Having three, at least essentially, orthogonal radiation patterns is desirable, since this enables the rows in the channel matrix to be independent. This in turn means that the present invention is applicable for the MIMO system.
By means of superposition, all modes of operation may be operating at the same time, thus allowing the triple-mode antenna arrangement to transmit three essentially orthogonal radiation patterns.

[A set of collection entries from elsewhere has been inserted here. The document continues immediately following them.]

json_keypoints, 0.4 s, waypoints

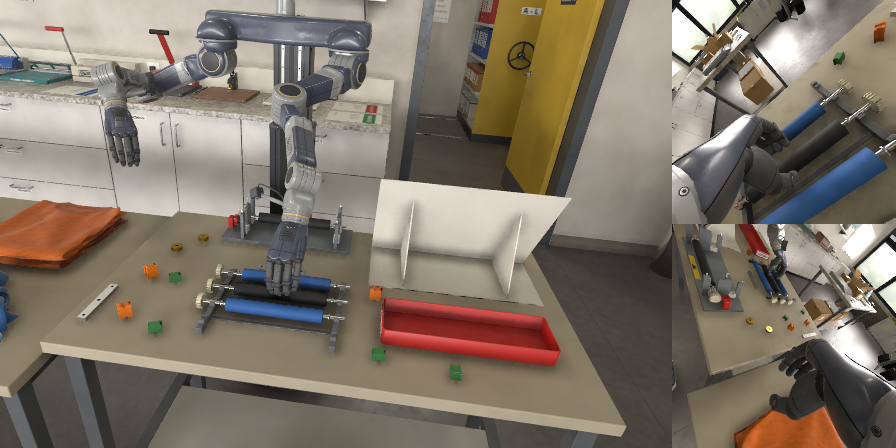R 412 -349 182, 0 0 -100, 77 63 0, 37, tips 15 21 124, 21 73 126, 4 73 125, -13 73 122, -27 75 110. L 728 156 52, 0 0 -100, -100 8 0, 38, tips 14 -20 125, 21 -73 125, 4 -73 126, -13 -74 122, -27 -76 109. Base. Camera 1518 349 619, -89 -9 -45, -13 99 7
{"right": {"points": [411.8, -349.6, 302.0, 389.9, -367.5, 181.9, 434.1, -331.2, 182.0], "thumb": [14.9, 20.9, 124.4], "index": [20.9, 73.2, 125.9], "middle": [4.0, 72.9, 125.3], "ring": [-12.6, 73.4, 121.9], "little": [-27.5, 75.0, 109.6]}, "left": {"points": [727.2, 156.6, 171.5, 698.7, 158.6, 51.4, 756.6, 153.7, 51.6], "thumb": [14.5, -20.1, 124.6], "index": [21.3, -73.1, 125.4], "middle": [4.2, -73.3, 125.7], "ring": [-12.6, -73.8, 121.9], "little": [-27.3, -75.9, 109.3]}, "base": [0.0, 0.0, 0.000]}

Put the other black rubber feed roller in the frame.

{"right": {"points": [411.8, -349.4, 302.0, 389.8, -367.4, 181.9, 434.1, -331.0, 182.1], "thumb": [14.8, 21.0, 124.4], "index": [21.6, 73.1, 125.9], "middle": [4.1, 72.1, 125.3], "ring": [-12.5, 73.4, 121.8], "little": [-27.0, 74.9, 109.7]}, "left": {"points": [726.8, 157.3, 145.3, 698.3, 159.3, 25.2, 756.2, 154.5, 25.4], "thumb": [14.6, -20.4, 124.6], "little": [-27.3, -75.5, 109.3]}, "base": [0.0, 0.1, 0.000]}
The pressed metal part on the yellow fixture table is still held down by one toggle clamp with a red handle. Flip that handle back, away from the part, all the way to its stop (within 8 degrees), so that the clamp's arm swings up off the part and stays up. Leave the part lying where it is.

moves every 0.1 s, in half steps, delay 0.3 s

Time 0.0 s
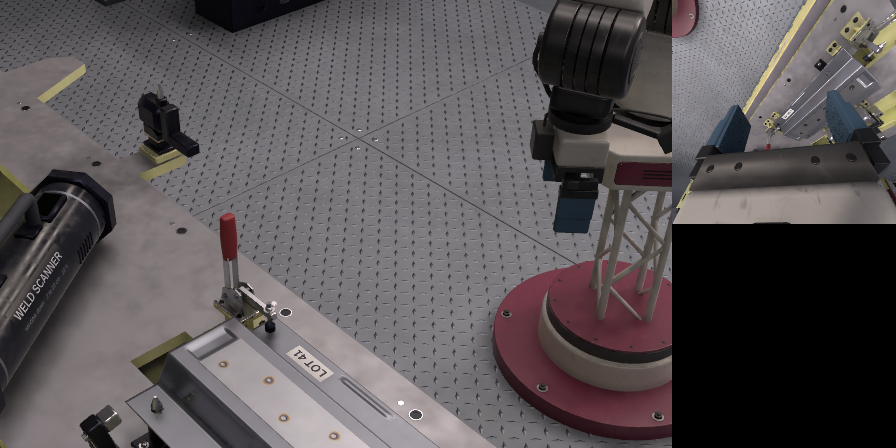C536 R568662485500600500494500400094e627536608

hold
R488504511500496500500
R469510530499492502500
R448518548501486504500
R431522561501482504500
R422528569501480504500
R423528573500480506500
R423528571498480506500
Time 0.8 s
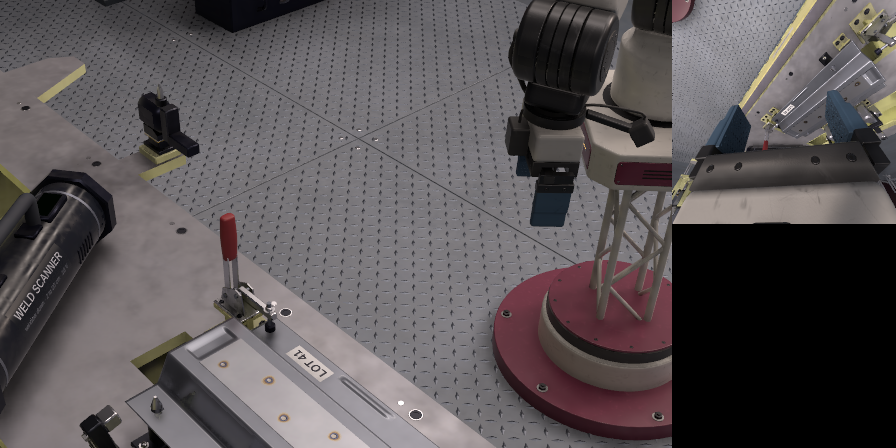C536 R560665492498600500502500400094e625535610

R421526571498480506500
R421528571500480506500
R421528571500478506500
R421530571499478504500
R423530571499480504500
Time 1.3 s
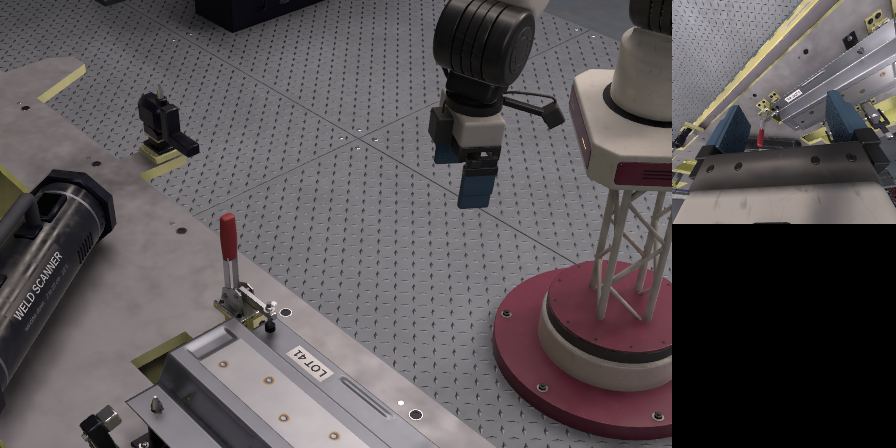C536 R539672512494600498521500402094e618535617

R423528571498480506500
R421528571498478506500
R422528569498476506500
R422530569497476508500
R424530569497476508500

The actual implementation of the feeding arrangement is not important, but may vary in ways which are obvious for the skilled person. The important feature of the present invention is that the patches 2, 3 are fed in three modes of operation, where the first mode of operation results in an E-field 38 being acquired at the circumferential slot 38 between the first 2 and second 3 patch. The other modes of operation result in two E-fields 39, 40 which have sine variations of the field strength being acquired at the circumferential slot 37 between the first 2 and second 3 patch, where one of these E-fields is rotated 90° with respect to the other. This function is not limited by the design of the feeding arrangement or how the feeding points 18, 19, 20, 21 are conceived. They may for example obtain electrical connection in a contactless manner, i.e. by means of capacitive coupling as known in the art.
Due to reciprocity, for the transmitting properties of the triple-mode antenna arrangement 1 described, there are corresponding equal receiving properties, as known to those skilled in the art, allowing the triple-mode antenna arrangement to both send and receive in three essentially uncorrelated modes of operation.

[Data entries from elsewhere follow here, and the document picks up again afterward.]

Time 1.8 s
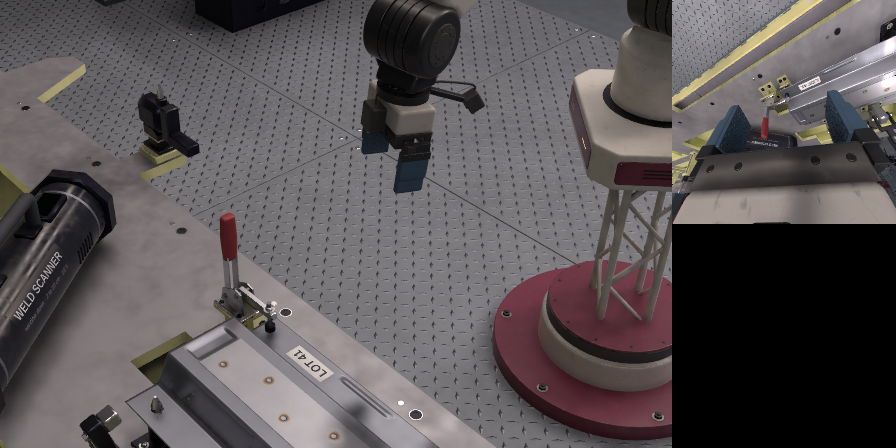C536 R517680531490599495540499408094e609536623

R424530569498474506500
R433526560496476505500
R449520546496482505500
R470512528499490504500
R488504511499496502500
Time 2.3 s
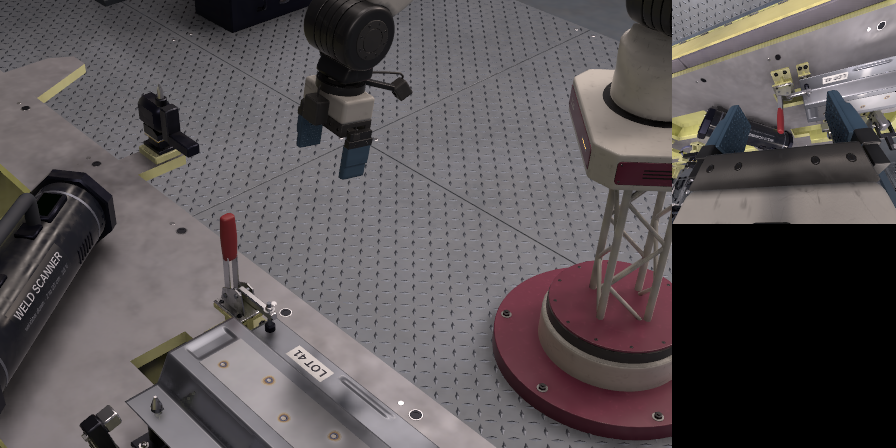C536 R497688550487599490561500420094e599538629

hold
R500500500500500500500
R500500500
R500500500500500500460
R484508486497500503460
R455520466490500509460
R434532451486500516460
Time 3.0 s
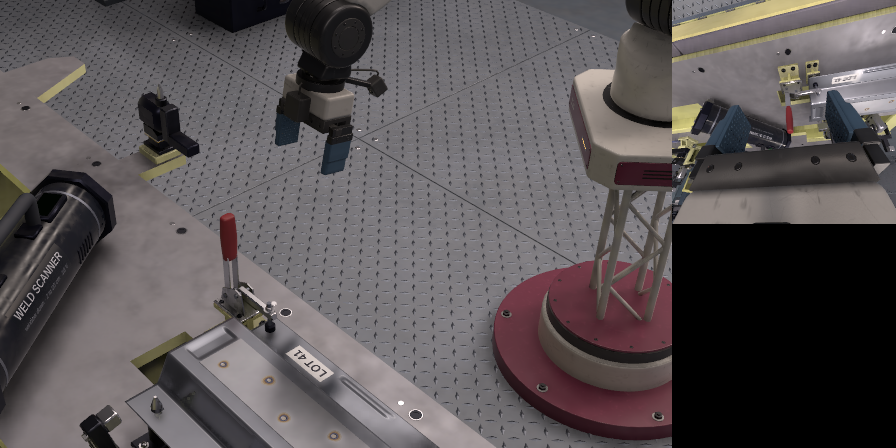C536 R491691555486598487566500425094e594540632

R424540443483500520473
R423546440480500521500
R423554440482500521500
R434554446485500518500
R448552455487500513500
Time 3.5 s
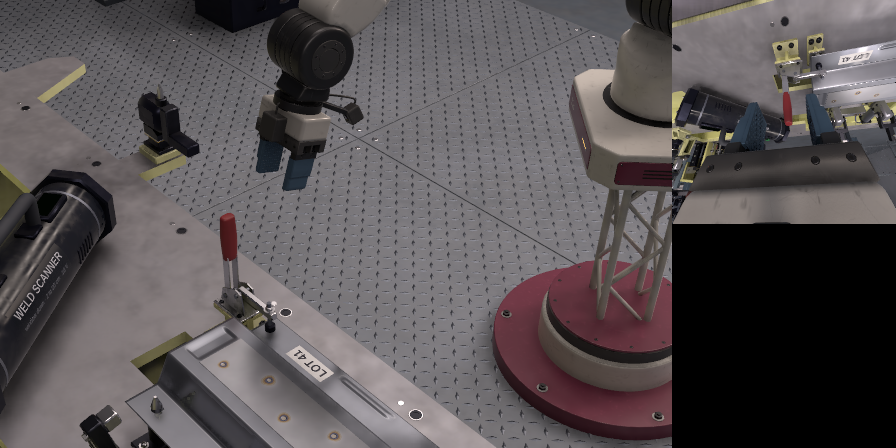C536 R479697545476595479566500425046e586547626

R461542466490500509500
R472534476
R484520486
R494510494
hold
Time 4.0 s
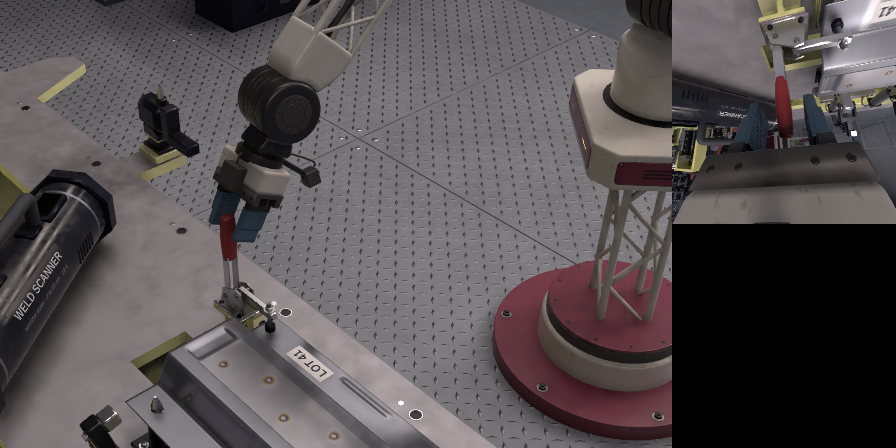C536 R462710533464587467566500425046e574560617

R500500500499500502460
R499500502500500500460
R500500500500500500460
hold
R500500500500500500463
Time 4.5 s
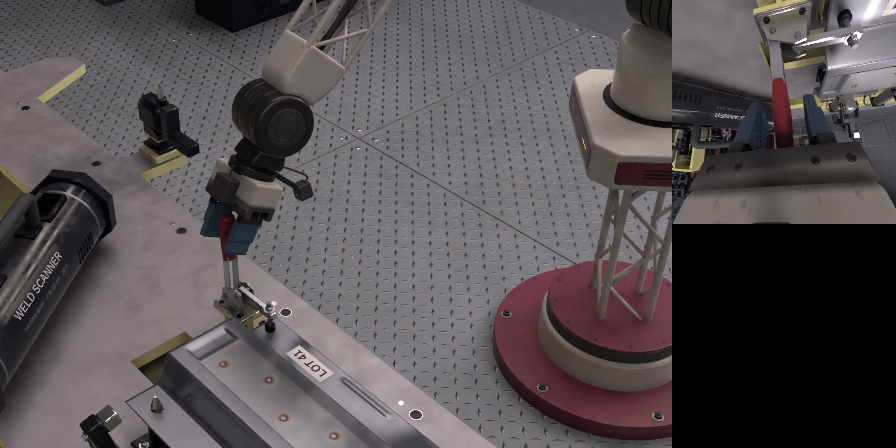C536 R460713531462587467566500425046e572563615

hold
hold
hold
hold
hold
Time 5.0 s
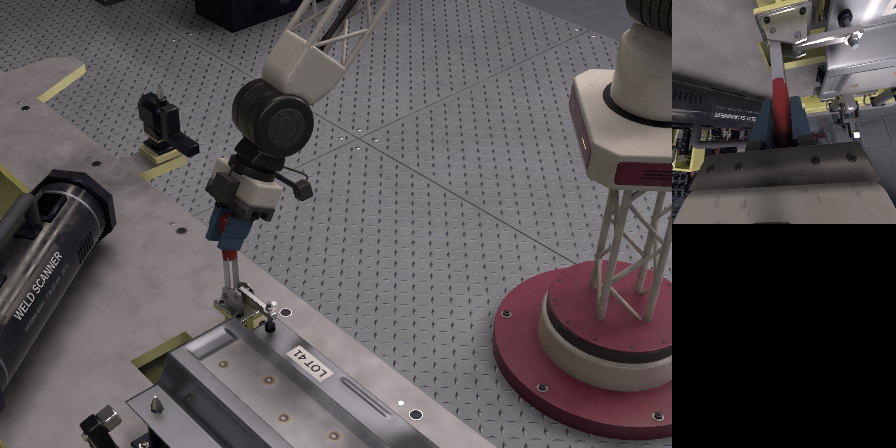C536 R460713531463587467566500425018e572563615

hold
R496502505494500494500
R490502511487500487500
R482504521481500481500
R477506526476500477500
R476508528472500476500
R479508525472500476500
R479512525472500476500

The invention is not limited to the embodiments described above, which only should be regarded as examples of the present invention, but may vary freely within the scope of the appended claims.

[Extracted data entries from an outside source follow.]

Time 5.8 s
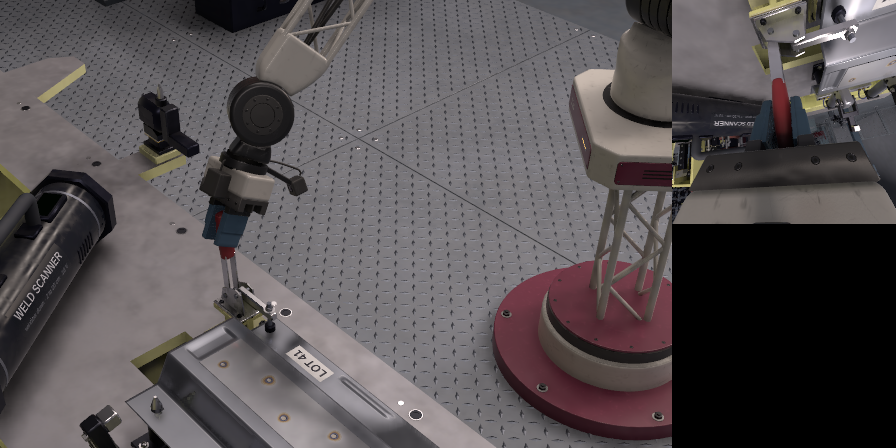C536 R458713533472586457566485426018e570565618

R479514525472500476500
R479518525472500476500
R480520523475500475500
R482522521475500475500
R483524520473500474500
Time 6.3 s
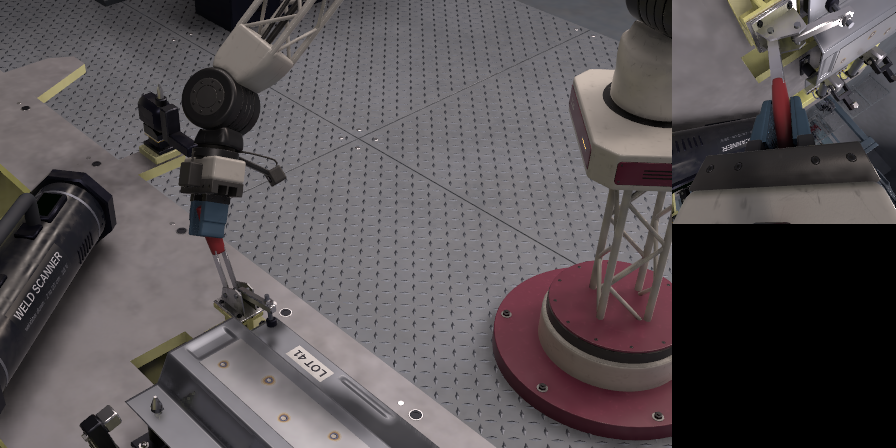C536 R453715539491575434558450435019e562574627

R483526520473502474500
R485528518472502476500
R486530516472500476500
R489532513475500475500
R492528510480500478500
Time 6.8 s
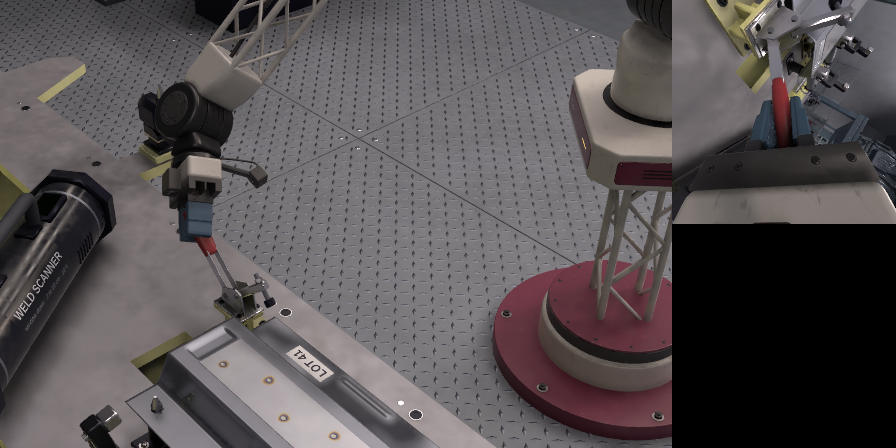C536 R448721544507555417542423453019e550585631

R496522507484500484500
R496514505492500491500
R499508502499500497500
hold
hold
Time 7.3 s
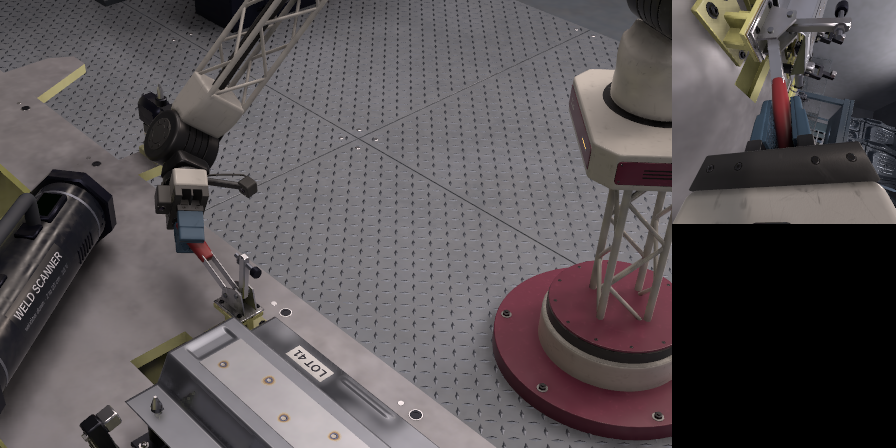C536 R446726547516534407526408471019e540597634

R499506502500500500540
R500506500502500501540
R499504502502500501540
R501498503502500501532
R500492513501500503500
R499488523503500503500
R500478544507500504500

Other types of patches may be conceivable, instead of those described. For example, the patches may have other shapes, for example square, rectangular or octagonal. The three patches may also have different shapes between themselves, i.e. the first patch may be octagonal, the second patch square etc. The patches may be made in any appropriate conducting material, for example copper, aluminium, silver or gold. The patches may further be made from thin metal sheets and separated by air only, held in place by means of appropriate retainers (not shown). Alternatively, the patches may be etched from copper-clad laminates.
Any kind of feeding of the patches is within the scope of the invention, where different kinds of probe feed are the most preferred. The capacitive probe feed mentioned above is such an alternative.
The distance d between the first imagined line and the respective feeding points does not have to be the same for every feeding point, but may vary if appropriate. The positioning of the feeding points is determined by which impedance that is desired. In other words, the distance d is generally varied in order to obtain a desired impedance matching.
The first imagined line does not have to pass through a central area of the patches, but may pass the patches wherever appropriate.
The feed network may further be implemented in many different ways, which ways are obvious for the person skilled in the art. The patches may be fed in such a way that other mutually orthogonal polarizations may be obtained, for example right-hand circular polarization and/or left-hand circular polarization.